Using the Professional Learning Communities (PLCs) Process to Improve Student Learning

14 Sep 2023 7:24 PM | Paige Jennings (Administrator)

By: Keely Garren

Professional Learning Communities (PLCs) have been widely utilized in education for over two decades. Recently, re-scaling the PLC process through professional development in schools and districts has become popular to ensure that each educator has a solid foundation in the four questions that guide the PLC process and that each educator can engage in the PLC process from their unique educator role. The PLC process focuses on improving student learning and achievement. 

Defining a PLC

PLCs (Professional Learning Communities) are educators who are committed to sharing knowledge and learning. Meeting regularly to discuss ways to serve their students through improved practice is essential in any school serious about increasing student achievement.

Under its core principle, continuous job-embedded learning for educators will ultimately positively affect student learning. At these meetings, educators share and analyze data while also creating norms to facilitate effective collaboration.

PLCs are distinguished by an inquiry mindset -- the willingness to challenge assumptions, test ideas, and learn from failure - along with a culture of trust and cooperation among educators. This framework can be utilized effectively in schools K-12.

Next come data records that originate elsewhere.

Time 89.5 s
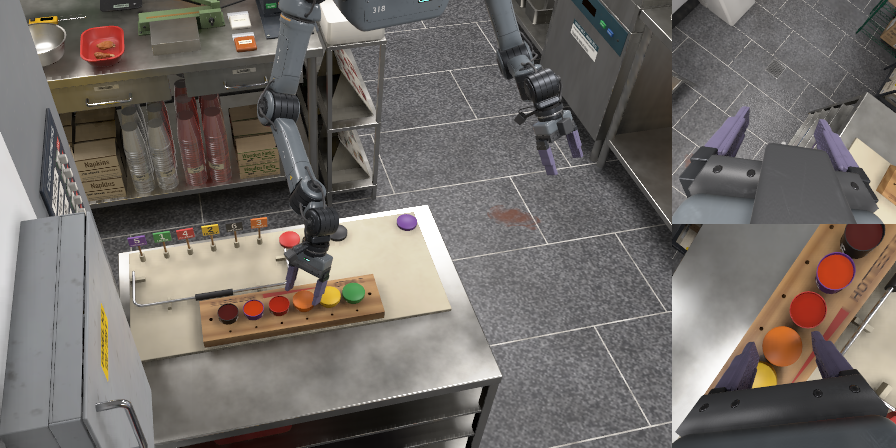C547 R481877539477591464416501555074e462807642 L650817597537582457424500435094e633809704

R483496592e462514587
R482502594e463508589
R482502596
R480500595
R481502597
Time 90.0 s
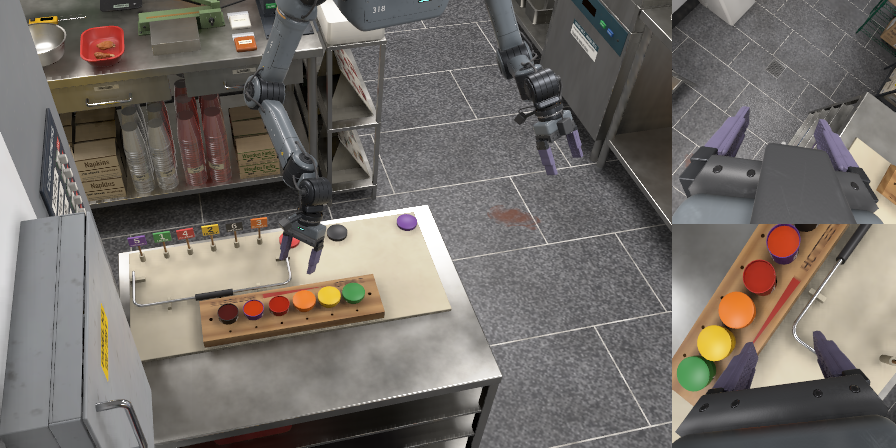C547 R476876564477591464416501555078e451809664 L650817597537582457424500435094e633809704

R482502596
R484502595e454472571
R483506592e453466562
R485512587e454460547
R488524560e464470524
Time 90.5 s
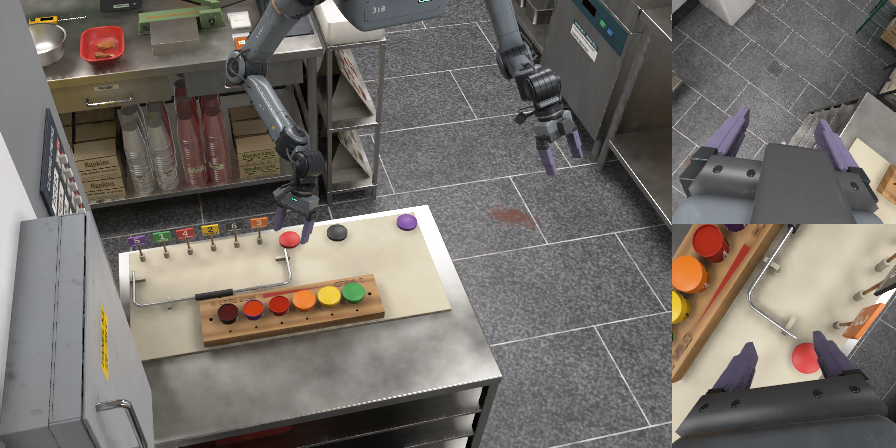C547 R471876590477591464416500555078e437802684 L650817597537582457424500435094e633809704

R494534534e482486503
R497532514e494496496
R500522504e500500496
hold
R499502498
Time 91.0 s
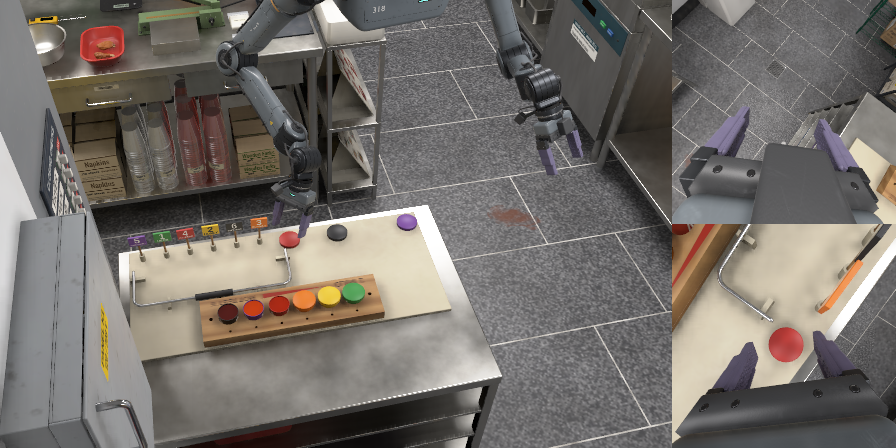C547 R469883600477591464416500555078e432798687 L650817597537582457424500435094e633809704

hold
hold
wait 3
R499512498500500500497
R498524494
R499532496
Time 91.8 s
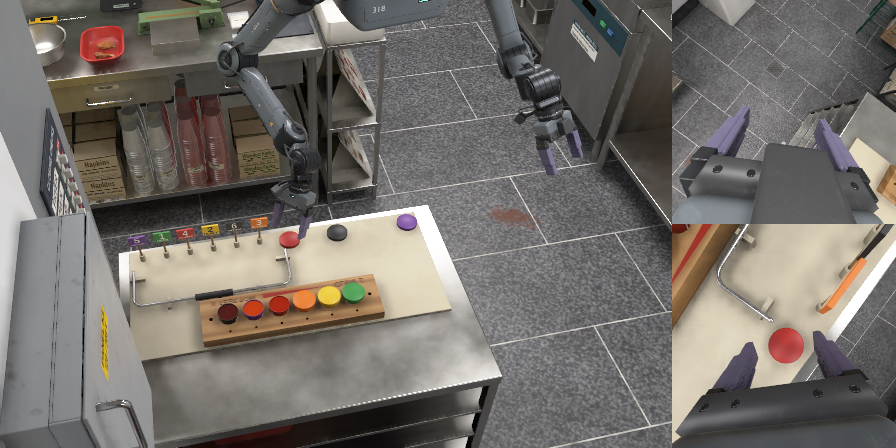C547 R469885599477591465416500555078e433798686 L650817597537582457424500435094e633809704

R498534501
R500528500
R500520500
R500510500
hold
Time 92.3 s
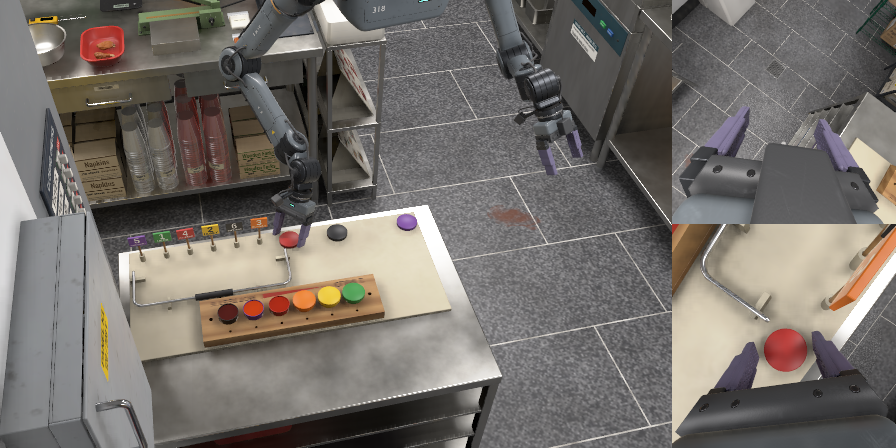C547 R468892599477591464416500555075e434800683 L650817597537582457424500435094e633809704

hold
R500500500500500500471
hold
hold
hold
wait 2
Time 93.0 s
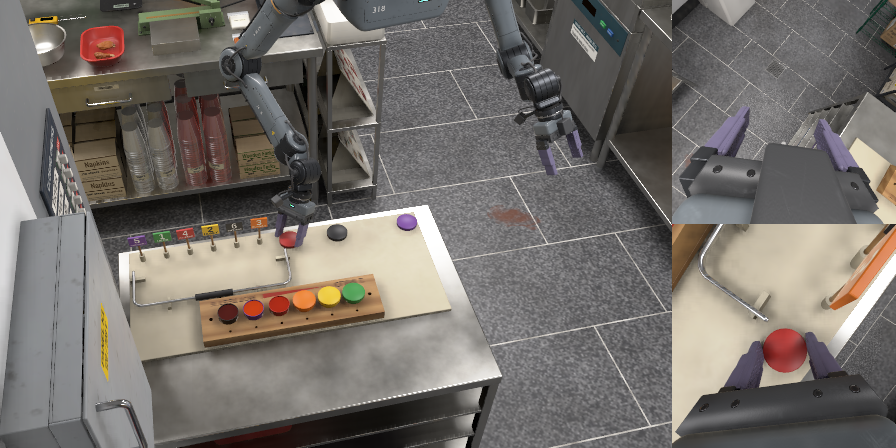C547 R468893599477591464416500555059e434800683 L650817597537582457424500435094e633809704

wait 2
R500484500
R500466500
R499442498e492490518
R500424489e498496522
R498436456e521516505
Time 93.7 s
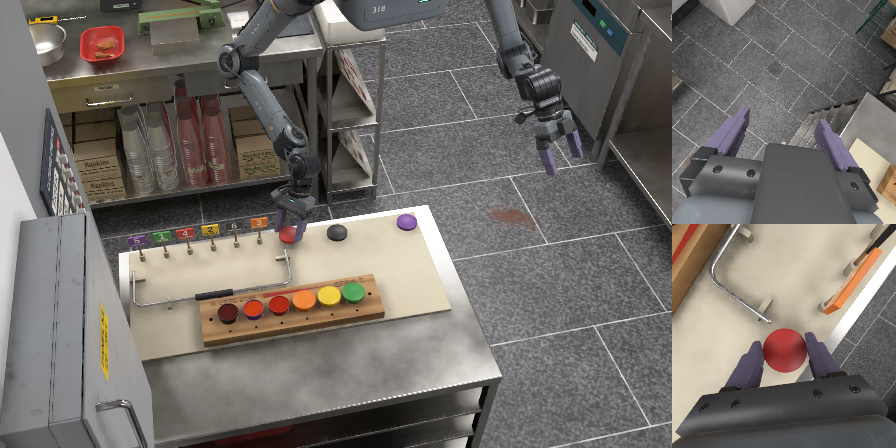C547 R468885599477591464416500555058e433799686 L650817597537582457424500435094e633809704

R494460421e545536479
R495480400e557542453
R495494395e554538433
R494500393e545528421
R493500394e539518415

Creating a Vision for PLCs

PLCs are used to enhance teaching and learning in classrooms through collaborative processes that use teacher-created professional standards and data-driven decision-making to make better educational practices possible. Through PLC protocols, educators explore student academic growth data at individual, classroom, school, and district levels.

Teams then use this data to develop strategies for improving classroom instruction and student outcomes. A data-driven approach seeks to determine student mastery of specific learning targets while offering support to those who require it; it can also enhance school leadership effectiveness.

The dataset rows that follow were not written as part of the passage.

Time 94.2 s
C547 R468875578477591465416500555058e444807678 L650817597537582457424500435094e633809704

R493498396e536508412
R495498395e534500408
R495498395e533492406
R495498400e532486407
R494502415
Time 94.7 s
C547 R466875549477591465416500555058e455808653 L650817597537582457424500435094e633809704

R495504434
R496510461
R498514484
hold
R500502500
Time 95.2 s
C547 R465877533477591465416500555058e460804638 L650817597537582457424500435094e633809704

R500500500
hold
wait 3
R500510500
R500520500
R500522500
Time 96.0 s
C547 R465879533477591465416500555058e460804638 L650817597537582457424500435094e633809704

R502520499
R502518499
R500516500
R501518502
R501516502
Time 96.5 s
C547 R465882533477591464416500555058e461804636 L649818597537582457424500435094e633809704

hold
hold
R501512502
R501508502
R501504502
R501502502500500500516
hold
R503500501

Creating a Mission for PLCs

For PLCs to succeed, educators must commit themselves to the idea that learning should be continuous for students and staff alike - an enormous change that affects how the school runs.

PLC educators must collaborate and share expertise among themselves while at the same time being able to analyze data and make decisions regarding instructional strategies. 

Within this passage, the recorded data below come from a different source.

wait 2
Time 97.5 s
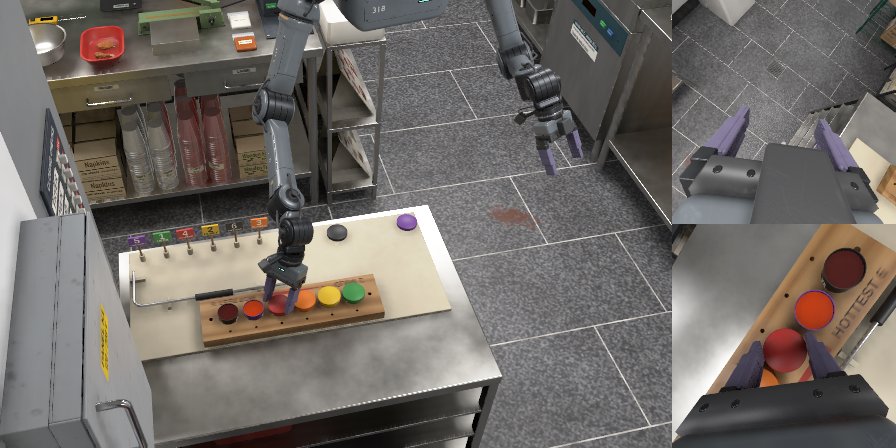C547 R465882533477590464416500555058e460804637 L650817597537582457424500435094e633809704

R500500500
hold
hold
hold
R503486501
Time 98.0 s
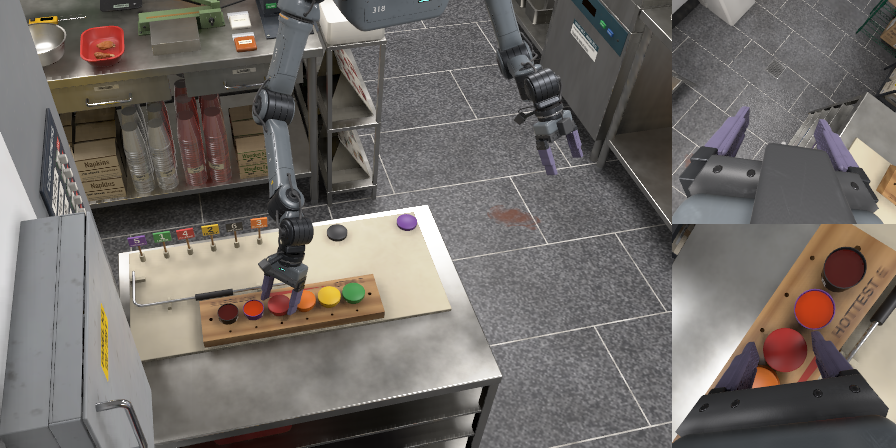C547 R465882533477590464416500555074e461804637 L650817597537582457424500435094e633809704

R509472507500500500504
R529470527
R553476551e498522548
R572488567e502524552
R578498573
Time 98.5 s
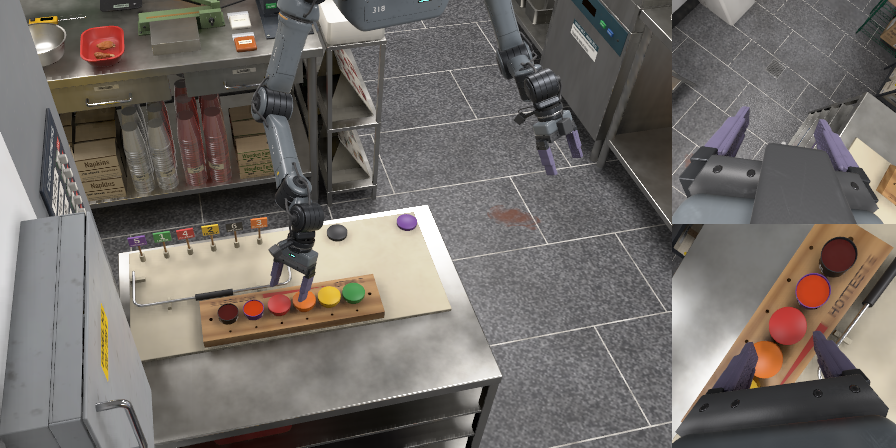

As part of your effort to increase buy-in among teachers, it's vital that regular meetings take place where educators can discuss the collective commitments that define the PLC. Meetings themed around collective commitments may prove effective at stimulating discussions that bring teachers together around these collective commitments. 

Creating a Culture for PLCs

Through PLCs, teachers can form positive relationships that foster an environment of collaboration, equity, and continuous improvement within schools K-12. Embracing a culture of collaboration promotes collective efficacy and can lead to positive student learning outcomes. The PLC process uses data to make decisions rather than intuition or personal preferences, providing greater insights into what works and why, leading to a stronger school culture overall. To embrace data, a sense of belonging and safety must be fostered, as a level of vulnerability is needed to be reflective within a group and try new approaches to learning.

Creating a Structure for PLCs

An effective PLC requires cooperative effort and an unshakeable belief that everyone can reach their maximum potential; without an organized group structure, this cannot happen. Setting a meeting agenda and including a facilitator are essential steps toward running an effective PLC. A facilitator should understand its culture while leading group discussions effectively while keeping student learning at the center of the conversation. Teachers should also be encouraged to share ideas and resources between meetings. For example, one teacher could visit another class to observe an effective strategy being utilized before discussing it further with its host teacher later. This strategy helps foster the collaborative nature of a PLC while simultaneously encouraging growth and improvement over time.